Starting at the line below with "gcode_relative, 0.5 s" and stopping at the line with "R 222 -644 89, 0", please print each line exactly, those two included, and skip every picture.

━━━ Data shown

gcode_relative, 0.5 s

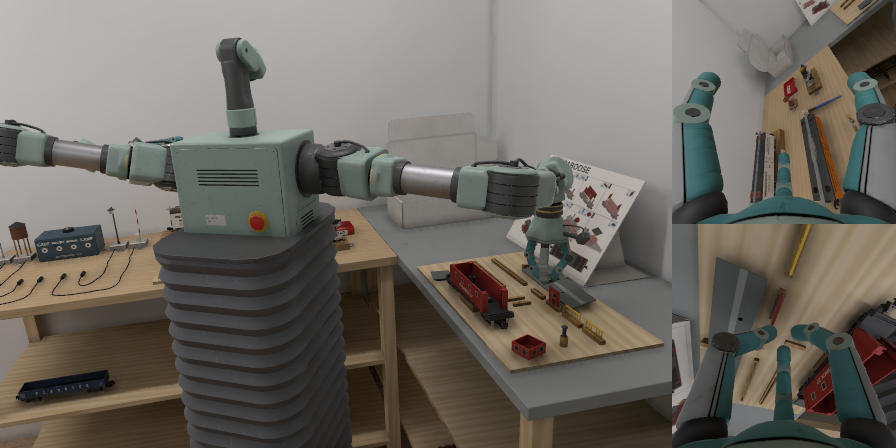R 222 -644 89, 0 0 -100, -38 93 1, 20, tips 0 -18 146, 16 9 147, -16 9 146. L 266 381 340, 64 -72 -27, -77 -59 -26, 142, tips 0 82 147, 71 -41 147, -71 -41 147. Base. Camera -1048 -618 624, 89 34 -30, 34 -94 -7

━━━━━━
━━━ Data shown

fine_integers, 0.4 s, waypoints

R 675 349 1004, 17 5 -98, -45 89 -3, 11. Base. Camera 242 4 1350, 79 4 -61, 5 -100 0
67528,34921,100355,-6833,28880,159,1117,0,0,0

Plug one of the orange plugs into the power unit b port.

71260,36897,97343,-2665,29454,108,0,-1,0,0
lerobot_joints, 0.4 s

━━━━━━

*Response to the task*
gcode_relative, 0.5 s

R 222 -644 89, 0 0 -100, -38 93 1, 20, tips 0 -18 146, 16 9 147, -16 9 146. L 266 381 340, 64 -72 -27, -77 -59 -26, 142, tips 0 82 147, 71 -41 147, -71 -41 147. Base. Camera -1048 -618 624, 89 34 -30, 34 -94 -7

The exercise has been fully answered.